I came to NYC when I was 17 with my mom. I had just come out to her two or three months prior, and we were on a college tour to visit various colleges, ending in New York City. Then we just so happened to stumble onto Pride. We literally just walked into the Pride March. It was this pivotal moment where I realized I was part of something much larger than anything I had ever anticipated.
Being from a small town in Ohio, you don’t realize there are others who are like you. You don’t realize that there’s a larger community out there for you. Pride really exposed that to me. Pride allowed me to realize that I needed that because it felt like I was lacking that in Findlay.
I’m sure you have a wealth of Pride stories after 10 years as Executive Director. Tell us one of those stories where you look back and say, “This tremendous amount work was 100% worth it.”
World Pride was definitely the pinnacle by far. That whole experience was exhausting but incredibly rewarding. There aren’t that many jobs where you are planning for literally a decade for this one thing. To think about all of the hours and the conversations and the work and see it all come together into this extended moment over the course of the last two weeks of June was…I can’t even really put it into words. It’s something that was incredibly amazing.
It was also very sad at the same time because I knew going into it that I would never be able to have that moment ever again. I would never be able to influence the amount of people’s lives that I was able to do in that single moment. That was hard for me. For being someone who constantly wants to level-up, go higher, do better, and affect more lives, knowing that you would never be able do it like that ever again was sad to me.

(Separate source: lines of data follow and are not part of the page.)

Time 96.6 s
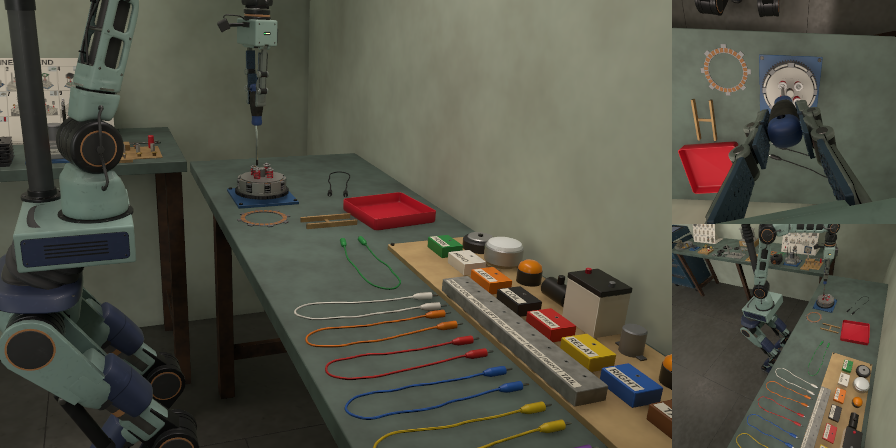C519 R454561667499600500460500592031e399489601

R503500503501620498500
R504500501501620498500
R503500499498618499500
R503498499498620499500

There were very like cliché things that happened at Pride over the years that were pretty memorable. There was one time I was able to get Cher to perform at Pride. I was backstage with her whole crew. She was about to go onstage. There was this moment where I was behind her and she was getting on stage and it was an out-of-body experience with me thinking, “I can’t believe this kid from Findlay, Ohio was able to pull off this moment.” I’ve always been driven by creating moments for people that are ingrained in their minds for the rest of their lives. That was one of those moments.

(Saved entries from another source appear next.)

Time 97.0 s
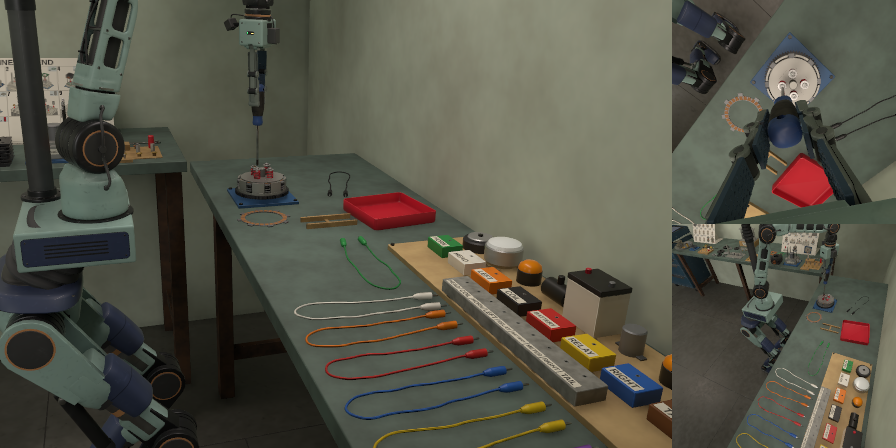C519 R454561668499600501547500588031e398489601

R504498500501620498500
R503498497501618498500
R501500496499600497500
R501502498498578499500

Let’s talk about Out Leadership. How are we doing with identifying and supporting LGBTQ+ leadership?
I think it’s been a great change of pace for sure. It’s definitely different work than what Pride was in many ways. But it’s changing lives not only in New York but lives around the world: creating events and experience in Asia and Australia and Europe. Next year we’re looking to expanding into South America.
I was really drawn to the idea of taking to work the experience that I built over the years with Pride and expanding that on a global scale. We have been doing some amazing work given the circumstances. We were planning on doing 40-50 events, and as a result of the pandemic, we went virtual and have done over 100. We are not slowing down our pace and, if anything, are scaling up because there is that seamless ability to create endless types of conversations and narratives around certain issues. We’re able to speak to different parts of the world more frequently.

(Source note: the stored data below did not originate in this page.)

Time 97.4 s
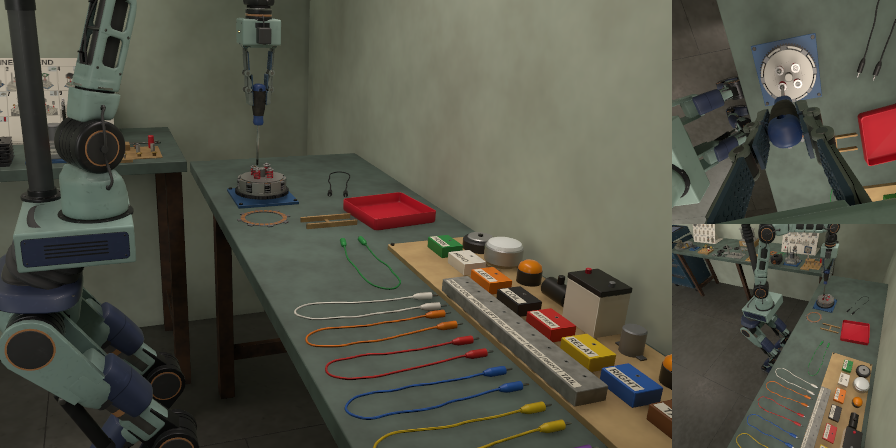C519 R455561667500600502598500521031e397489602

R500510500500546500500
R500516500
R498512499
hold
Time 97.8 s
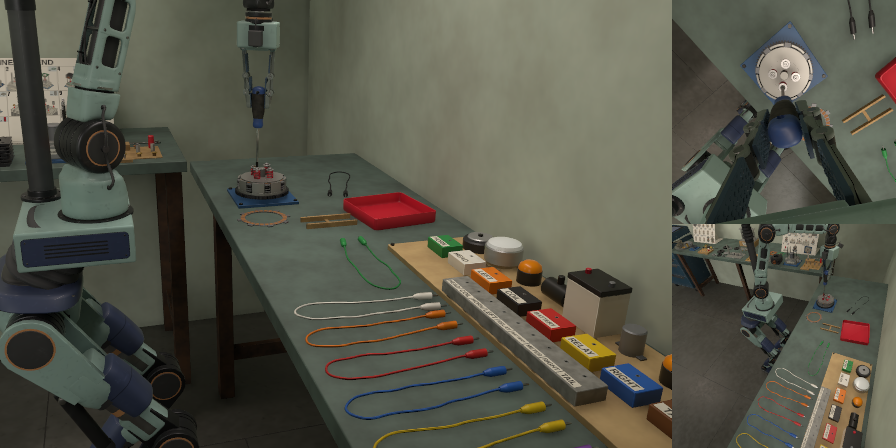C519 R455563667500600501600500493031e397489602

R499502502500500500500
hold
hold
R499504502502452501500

Is there something that an LGBTQ+ leader can do that our counterparts maybe can’t?
LGBTQ people specifically have a special place in their ability to show empathy. It’s not that non-LGBTQ people can’t show empathy. But LGBTQ+ individuals have this intersectional lens that not many other people can identify with. We know what it’s like to be discriminated against, from an LGBTQ angle but also in an intersection angle: female, people of color, trans, etc.
That allows us to have a bit more compassion around issues, topics, and conversations that can influence the lives of many. Empathy is our secret power that many people often don’t realize.